Data Scientist - Deep Learning (Hybrid)

Caris Life Sciences•Irving, TX

21h•Hybrid

About The Position

At Caris, we understand that cancer is an ugly word—a word no one wants to hear, but one that connects us all. That’s why we’re not just transforming cancer care—we’re changing lives. We introduced precision medicine to the world and built an industry around the idea that every patient deserves answers as unique as their DNA. Backed by cutting-edge molecular science and AI, we ask ourselves every day: “What would I do if this patient were my mom?” That question drives everything we do. But our mission doesn’t stop with cancer. We're pushing the frontiers of medicine and leading a revolution in healthcare—driven by innovation, compassion, and purpose. Join us in our mission to improve the human condition across multiple diseases. If you're passionate about meaningful work and want to be part of something bigger than yourself, Caris is where your impact begins.
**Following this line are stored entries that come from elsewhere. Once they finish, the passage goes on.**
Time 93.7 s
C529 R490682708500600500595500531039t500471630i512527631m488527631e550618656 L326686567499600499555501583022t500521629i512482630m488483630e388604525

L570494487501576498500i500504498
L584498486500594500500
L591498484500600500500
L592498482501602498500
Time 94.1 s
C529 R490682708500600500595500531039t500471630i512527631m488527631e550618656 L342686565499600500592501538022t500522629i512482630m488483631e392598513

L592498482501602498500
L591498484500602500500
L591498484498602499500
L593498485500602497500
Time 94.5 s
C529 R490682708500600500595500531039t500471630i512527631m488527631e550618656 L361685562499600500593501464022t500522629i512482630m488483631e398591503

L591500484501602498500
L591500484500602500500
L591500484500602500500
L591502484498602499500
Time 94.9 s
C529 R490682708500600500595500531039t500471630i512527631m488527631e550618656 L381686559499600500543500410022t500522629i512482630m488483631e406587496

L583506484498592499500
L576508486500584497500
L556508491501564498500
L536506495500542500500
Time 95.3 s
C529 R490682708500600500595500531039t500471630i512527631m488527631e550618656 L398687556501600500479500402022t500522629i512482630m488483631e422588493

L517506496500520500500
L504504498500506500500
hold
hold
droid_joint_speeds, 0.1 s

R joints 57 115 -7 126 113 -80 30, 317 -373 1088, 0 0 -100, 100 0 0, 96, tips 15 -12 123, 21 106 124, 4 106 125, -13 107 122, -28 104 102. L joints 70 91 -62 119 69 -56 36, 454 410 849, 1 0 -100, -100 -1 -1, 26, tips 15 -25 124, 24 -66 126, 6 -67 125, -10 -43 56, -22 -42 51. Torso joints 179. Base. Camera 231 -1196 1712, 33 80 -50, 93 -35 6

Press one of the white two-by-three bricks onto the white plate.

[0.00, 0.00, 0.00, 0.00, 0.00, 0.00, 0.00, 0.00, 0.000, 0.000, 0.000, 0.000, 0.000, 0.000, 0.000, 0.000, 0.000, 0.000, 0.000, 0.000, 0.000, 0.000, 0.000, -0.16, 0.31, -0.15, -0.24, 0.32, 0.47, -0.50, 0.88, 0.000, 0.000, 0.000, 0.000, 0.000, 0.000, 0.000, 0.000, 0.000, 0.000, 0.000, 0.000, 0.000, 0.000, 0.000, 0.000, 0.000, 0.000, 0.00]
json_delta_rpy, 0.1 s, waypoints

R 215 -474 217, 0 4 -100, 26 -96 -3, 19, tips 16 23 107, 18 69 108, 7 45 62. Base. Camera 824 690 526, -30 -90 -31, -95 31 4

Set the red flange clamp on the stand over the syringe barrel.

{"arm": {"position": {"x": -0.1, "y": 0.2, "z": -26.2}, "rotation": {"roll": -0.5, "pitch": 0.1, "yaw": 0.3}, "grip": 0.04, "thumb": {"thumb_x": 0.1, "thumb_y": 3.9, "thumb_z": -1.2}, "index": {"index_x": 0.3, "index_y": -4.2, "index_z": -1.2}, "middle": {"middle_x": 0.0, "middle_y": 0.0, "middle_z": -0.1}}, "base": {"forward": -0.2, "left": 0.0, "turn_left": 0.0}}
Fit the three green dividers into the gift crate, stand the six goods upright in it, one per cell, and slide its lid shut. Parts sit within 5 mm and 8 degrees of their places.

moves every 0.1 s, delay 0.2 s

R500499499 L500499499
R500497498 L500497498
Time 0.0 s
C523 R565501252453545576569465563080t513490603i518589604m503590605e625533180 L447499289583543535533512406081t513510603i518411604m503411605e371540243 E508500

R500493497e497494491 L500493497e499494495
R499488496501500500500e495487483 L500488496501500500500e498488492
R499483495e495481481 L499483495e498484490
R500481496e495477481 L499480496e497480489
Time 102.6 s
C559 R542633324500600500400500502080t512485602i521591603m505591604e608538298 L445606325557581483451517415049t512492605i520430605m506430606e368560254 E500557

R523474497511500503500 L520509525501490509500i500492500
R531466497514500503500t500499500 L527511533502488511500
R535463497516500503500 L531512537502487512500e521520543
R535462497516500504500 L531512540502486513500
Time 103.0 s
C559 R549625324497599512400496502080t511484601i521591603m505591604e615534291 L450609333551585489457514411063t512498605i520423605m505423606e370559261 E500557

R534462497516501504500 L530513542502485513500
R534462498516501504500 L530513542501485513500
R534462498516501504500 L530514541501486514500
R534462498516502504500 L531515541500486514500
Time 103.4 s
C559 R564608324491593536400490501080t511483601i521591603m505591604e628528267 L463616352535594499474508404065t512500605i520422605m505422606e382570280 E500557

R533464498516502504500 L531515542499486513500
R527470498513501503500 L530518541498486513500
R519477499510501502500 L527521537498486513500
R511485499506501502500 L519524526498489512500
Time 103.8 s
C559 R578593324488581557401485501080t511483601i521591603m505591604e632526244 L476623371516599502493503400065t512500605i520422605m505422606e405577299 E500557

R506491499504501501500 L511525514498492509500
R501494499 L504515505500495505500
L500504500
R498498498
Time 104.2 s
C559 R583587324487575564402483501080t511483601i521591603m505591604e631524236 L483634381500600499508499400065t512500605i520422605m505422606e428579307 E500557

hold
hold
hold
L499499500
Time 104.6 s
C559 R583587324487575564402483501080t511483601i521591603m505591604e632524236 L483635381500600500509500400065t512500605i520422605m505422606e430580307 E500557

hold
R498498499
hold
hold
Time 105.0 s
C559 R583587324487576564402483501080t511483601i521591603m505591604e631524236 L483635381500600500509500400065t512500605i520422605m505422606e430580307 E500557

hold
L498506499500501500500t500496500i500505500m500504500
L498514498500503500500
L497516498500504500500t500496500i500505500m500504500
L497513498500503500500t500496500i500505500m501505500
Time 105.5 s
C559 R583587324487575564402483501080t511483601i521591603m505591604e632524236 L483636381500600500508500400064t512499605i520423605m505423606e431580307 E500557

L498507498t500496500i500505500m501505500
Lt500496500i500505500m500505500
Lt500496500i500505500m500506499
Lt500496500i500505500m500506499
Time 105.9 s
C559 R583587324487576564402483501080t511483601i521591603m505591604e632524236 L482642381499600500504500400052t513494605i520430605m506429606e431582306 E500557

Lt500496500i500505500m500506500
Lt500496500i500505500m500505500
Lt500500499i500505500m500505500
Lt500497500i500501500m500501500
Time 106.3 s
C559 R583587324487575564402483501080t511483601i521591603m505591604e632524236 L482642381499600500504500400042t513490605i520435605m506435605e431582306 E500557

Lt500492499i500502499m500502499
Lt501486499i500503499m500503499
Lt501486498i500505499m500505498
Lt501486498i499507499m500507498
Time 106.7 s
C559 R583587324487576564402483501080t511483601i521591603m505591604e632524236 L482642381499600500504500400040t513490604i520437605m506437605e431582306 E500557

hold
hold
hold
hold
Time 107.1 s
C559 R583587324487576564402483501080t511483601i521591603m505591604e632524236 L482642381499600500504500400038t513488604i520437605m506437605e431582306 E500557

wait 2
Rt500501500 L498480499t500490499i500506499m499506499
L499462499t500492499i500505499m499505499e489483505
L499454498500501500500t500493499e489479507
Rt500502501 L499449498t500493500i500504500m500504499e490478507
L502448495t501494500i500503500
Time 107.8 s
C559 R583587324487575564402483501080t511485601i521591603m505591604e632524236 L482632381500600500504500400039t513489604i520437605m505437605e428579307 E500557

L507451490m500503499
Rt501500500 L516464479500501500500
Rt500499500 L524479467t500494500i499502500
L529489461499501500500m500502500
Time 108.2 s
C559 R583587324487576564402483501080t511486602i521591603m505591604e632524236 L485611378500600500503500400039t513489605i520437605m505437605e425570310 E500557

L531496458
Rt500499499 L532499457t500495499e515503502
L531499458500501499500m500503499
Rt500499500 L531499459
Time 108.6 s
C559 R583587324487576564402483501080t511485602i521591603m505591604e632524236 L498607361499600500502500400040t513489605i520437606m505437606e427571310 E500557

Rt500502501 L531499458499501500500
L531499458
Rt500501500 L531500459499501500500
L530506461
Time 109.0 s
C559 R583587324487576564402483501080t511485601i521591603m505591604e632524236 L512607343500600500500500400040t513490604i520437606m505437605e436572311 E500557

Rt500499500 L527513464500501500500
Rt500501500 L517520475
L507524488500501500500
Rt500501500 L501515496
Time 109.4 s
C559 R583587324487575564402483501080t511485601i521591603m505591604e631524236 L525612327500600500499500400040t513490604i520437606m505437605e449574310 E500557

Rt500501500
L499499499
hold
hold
Position Summary Caris Life Sciences is seeking a creative, driven, and technically strong Data Scientist – Deep learning to join our Computational Pathology team. This role focuses on developing large-scale, generalizable machine learning models that learn rich representations from complex, high-dimensional data to support translational research and biomarker discovery. The successful candidate will play a central role in shaping Caris’ next-generation AI capabilities by designing scalable training pipelines, advancing representation learning approaches, and collaborating closely with scientific and clinical experts. This position is ideal for individuals with a strong background in deep learning, transformer-based architectures, and computational pathology, who are excited about building foundation-level modeling frameworks rather than task-specific solutions.

Requirements

PhD in Computer Science, Data Science, Computational Biology, Bioinformatics, Engineering, Mathematics, or a related quantitative field with exposure to biological or medical data.
0–4 years of experience applying machine learning or deep learning in research or industry settings (postdoctoral experience acceptable).
Strong understanding of deep learning model training, optimization, and evaluation.
Hands-on experience with transformer-based models, including both language-focused and vision-focused architectures.
Proficiency in Python and PyTorch.
Hands-on experience with distributed training (e.g., PyTorch DDP, multi-GPU or multi-node workflows).
Experience working in Linux environments and using Git for version control.
Ability to work with large datasets and complex data pipelines.
Strong written and verbal communication skills.

Nice To Haves

Background in computational pathology or experience working with large-scale imaging data.
Experience training large representation models or foundation models.
Familiarity with self-supervised and representation learning techniques, such as contrastive learning, DINO-style approaches, or related methods.
Experience working with multiple data sources in unified modeling frameworks.
Experience with cloud-based machine learning environments, including distributed training workflows (e.g., AWS, SageMaker).
Strong engineering mindset with attention to reproducibility, scalability, and model robustness.
Background in biomedical, translational, or applied research environments.

Responsibilities

Design, train, and evaluate foundation-style machine learning models that learn robust and reusable representations from large-scale datasets.
Develop and maintain scalable model training infrastructure using PyTorch and distributed training paradigms (e.g., multi-GPU and multi-node setups).
Train and adapt transformer-based architectures for representation learning across diverse data sources.
Apply self-supervised, weakly supervised, and representation learning techniques to leverage partially labeled or unlabeled data.
Build flexible modeling frameworks capable of integrating multiple data sources and heterogeneous signals.
Collaborate with pathologists, scientists, and engineers to ensure models are biologically meaningful and aligned with translational research goals.
Process, curate, and analyze large, complex datasets using efficient and reproducible workflows.
Support exploratory analyses, downstream modeling, and internal research initiatives using learned representations.
Contribute to internal technical documentation, research outputs, and long-term modeling strategy.
Follow best practices in software engineering, experiment tracking, and collaborative model development.